Recession presents an opportunity
A trade-down market and its associated surge in demand presents an opportunity for QSRs. These restaurant operators need to prepare to serve a growing number of customers efficiently and effectively in order to capitalize upon this opportunity. While short on cash and short on staff, though, delivering quick, high-quality service becomes nearly impossible to do without the aid of technology.
Technology can help restaurants reduce operating expenses while enhancing the customer experience. This, in turn, can allow restaurants to meet growing demand from customers while positioning themselves to capture long-term loyalty and sustained business.
Restaurants have historically been slow to adopt technology—perhaps partially out of concern that an increasingly digitized experience would detract from the personalized service diners have come to expect.
They needn’t fear.
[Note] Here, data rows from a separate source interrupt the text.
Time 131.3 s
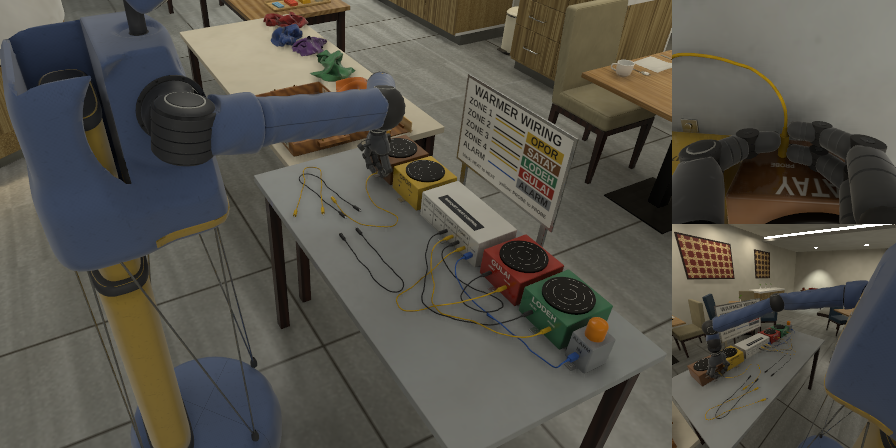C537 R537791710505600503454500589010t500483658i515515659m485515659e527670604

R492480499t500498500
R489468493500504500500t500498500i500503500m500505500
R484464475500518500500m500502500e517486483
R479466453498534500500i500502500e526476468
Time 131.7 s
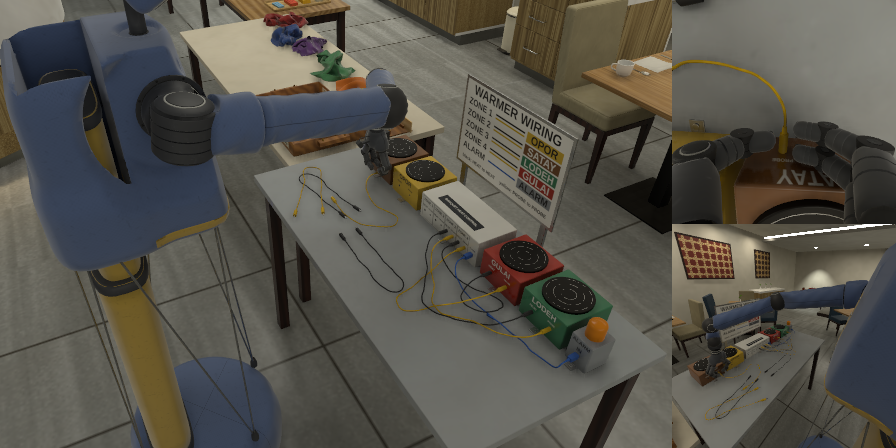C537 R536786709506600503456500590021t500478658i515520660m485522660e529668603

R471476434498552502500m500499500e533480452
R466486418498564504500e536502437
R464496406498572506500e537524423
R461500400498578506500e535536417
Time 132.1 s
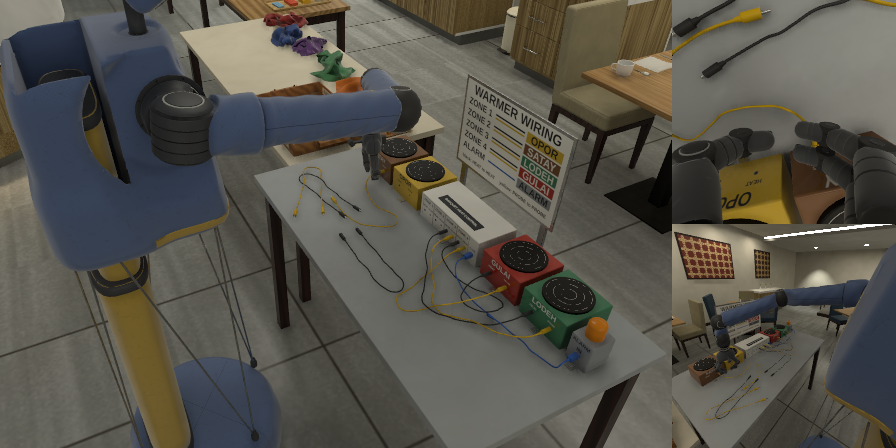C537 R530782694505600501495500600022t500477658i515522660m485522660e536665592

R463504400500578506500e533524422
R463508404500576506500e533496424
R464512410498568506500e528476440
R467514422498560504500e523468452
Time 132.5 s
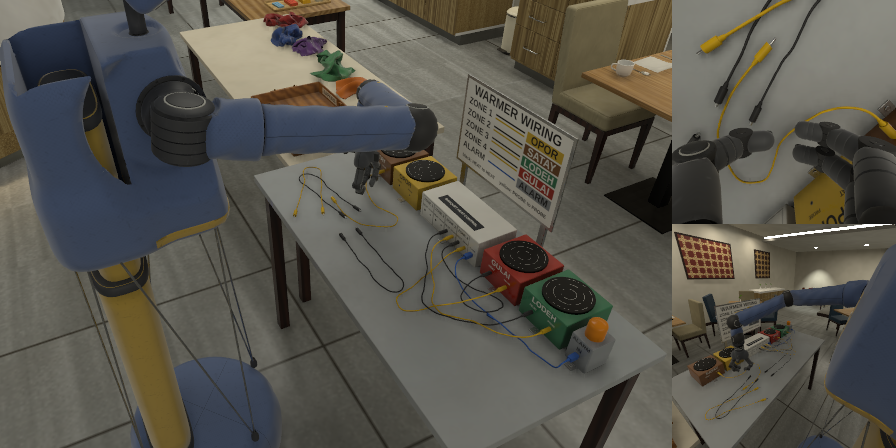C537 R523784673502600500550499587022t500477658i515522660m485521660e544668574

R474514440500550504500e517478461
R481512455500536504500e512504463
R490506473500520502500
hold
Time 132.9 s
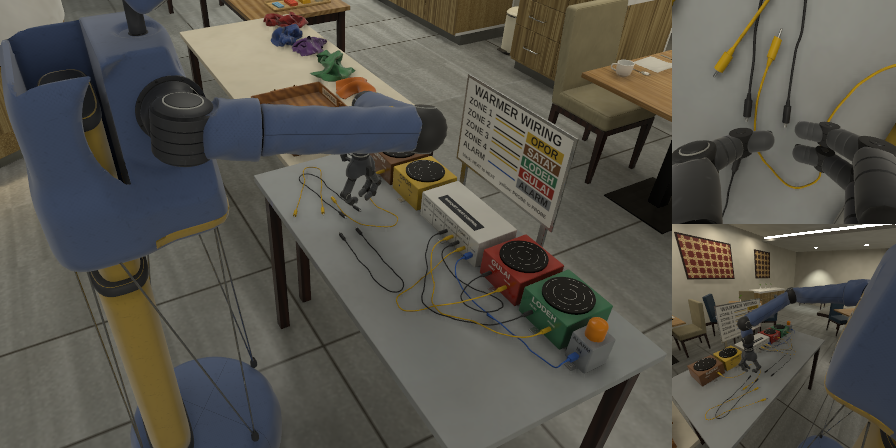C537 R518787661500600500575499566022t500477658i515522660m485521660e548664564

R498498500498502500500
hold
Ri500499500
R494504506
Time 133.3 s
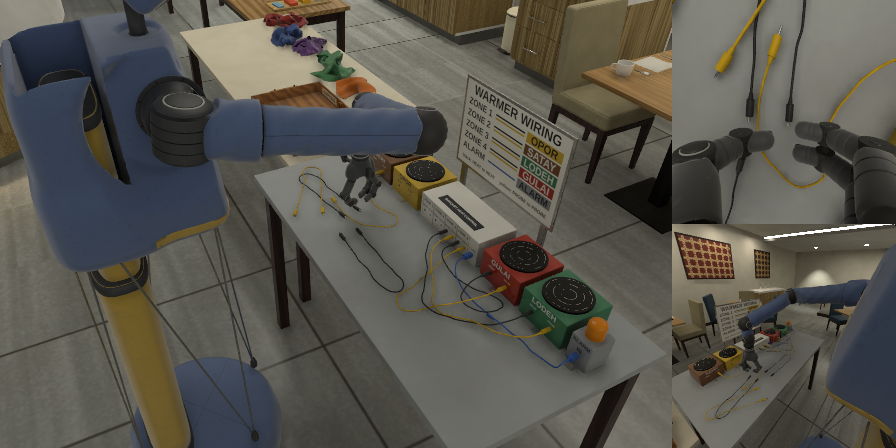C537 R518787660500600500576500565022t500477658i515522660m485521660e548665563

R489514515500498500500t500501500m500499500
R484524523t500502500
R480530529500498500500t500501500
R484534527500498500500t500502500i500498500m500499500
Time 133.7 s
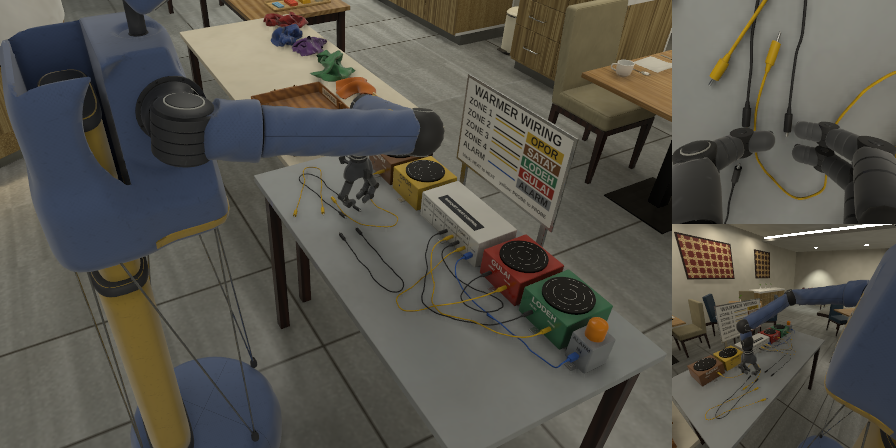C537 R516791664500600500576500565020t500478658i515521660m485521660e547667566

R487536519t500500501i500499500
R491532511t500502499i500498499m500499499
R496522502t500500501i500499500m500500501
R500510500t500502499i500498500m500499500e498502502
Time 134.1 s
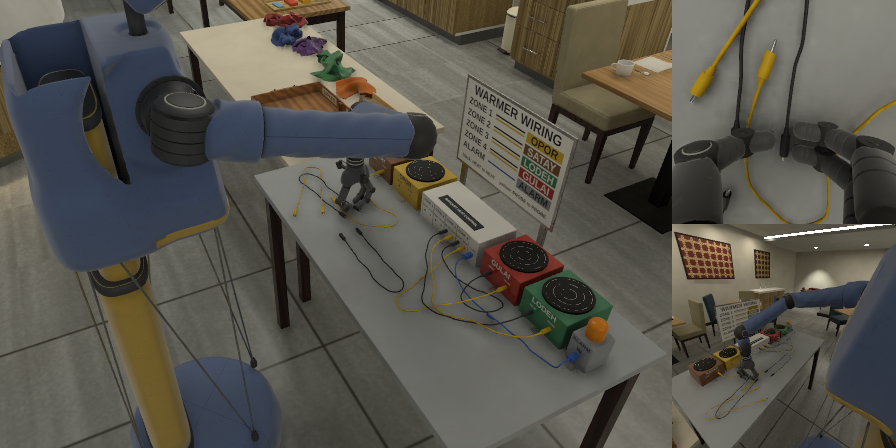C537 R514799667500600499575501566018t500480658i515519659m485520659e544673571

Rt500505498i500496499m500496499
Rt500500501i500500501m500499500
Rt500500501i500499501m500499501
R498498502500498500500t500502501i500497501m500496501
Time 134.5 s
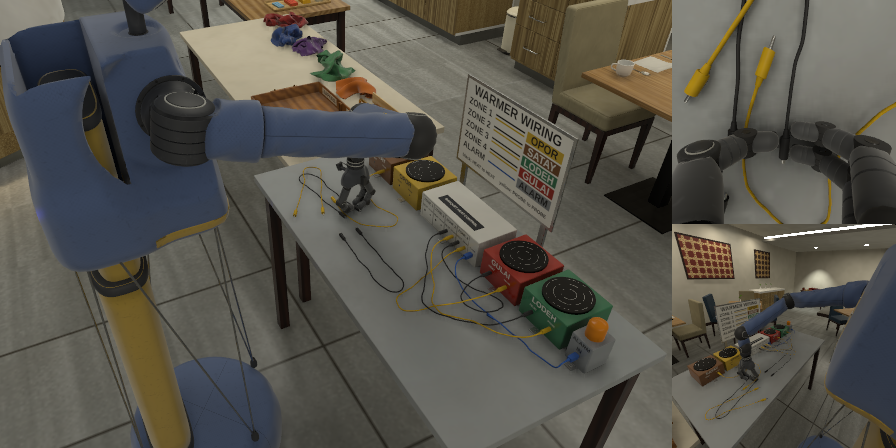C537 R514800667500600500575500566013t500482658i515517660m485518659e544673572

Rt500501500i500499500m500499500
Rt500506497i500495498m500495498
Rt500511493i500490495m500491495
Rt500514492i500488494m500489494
Presto’s recent Pulse of the Industry survey revealed that a significant majority of consumers are receptive to technology in their drive-thrus and at their fast food counters. Specifically, respondents are receptive or very receptive to:
- Computerized voice assistance in the drive-thru line (61%)
- Personalized menus based on order history and dietary preferences (69%)
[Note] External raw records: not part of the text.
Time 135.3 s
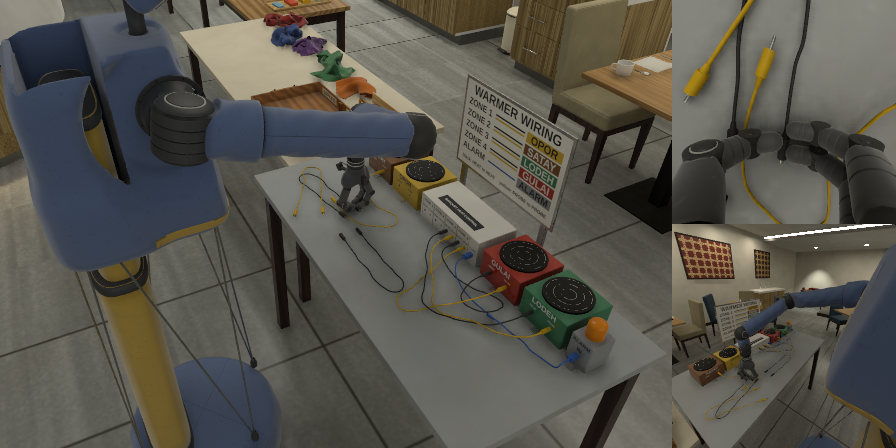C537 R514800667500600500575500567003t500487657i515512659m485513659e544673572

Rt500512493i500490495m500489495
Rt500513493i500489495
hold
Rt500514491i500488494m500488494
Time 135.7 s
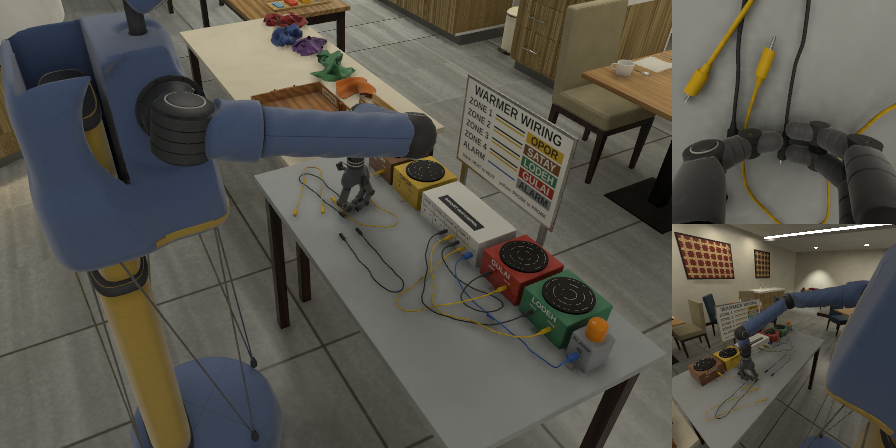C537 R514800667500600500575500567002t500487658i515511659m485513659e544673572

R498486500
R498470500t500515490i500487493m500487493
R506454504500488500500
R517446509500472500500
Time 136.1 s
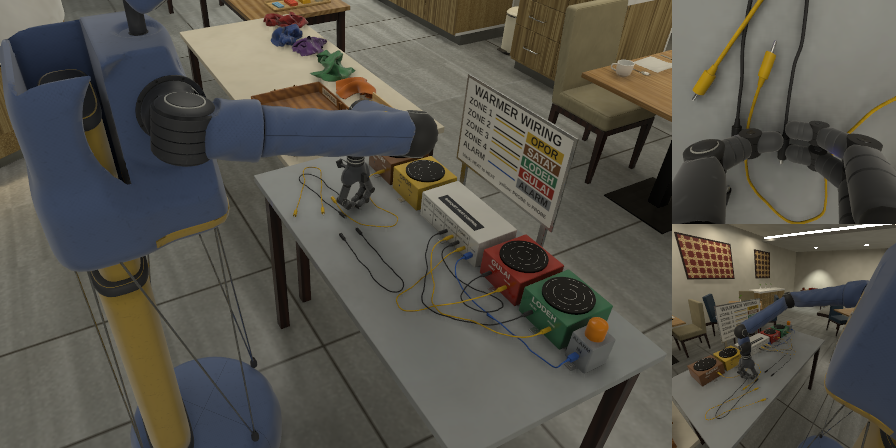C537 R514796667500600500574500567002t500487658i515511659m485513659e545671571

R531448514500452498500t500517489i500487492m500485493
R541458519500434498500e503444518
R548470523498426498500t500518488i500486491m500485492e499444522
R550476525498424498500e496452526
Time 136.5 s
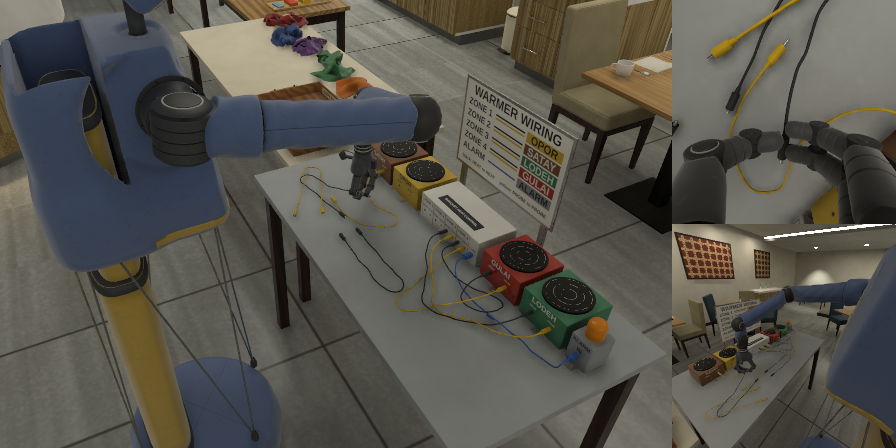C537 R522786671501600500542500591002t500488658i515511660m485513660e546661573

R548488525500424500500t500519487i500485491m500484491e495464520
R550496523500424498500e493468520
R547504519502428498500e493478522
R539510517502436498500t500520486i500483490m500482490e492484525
- Customized food and drink suggestions based on preferences (69%)
- Ordering and paying by phone (69%)
In general, respondents reported being receptive to technologies that could promise faster, better service. Half said that a restaurant’s use of technology could make the dining experience more efficient, and nearly a third (29%) reported that it makes the dining experience more enjoyable.
What tech can do
When leveraged strategically, technology is a game-changer for restaurants facing macro pressures. This has always been the case, beginning with the use of the first electronic point-of-sales system in the 1970s. After the Great Recession, restaurant companies that had embraced technology benefited, and the subsequent decade bore witness to the development of game-changing technologies like mobile apps, self-service kiosks, and digital payment options. As Restaurant Business reported in 2018, “Consumer-facing technology has become a must as the industry has grown more competitive.”
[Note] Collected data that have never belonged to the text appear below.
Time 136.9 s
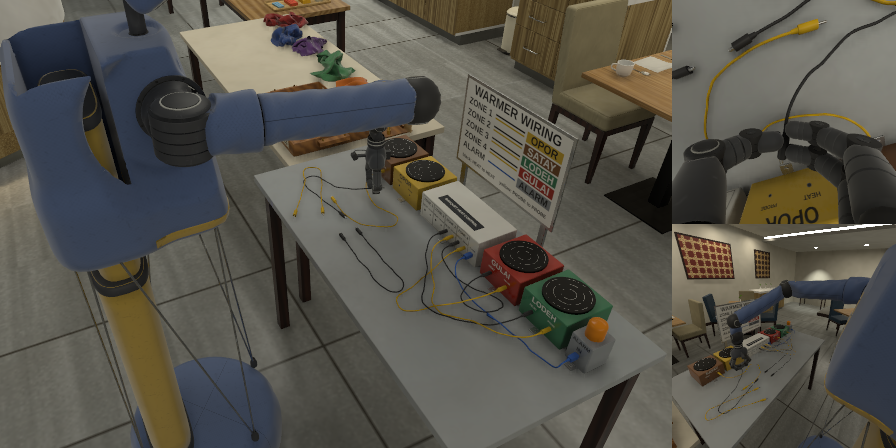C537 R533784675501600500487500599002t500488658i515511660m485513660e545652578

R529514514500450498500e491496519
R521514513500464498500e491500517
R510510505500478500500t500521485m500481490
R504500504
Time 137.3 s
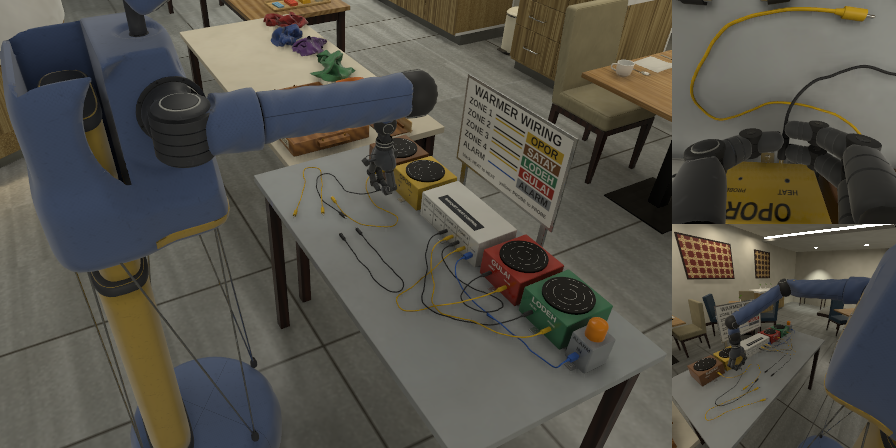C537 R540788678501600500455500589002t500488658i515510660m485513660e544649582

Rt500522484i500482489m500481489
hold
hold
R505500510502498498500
Today, technology can help QSRs reduce their reliance on staff, reduce wait times that frustrate customers, and deliver a faster, more personalized experience that delights diners and retains their business. Now is the time to invest in technology and level up the customer experience while combating ongoing headwinds. QSRs can’t afford to wait.
Rajat Suri is CEO and Founder of Presto. The company’s enterprise-grade touch, vision, and voice technologies help hospitality businesses thrive while delighting guests. With over 100 million guests using Presto each month and 300,000 systems shipped, Presto is one of the largest technology providers in the industry. Rajat founded Presto in 2008 while pursuing his doctorate at MIT. He has also cofounded Zimride (now Lyft), the popular ride-sharing company. He holds a bachelors from the University of Waterloo and also attended a Ph.D. / MBA program at MIT.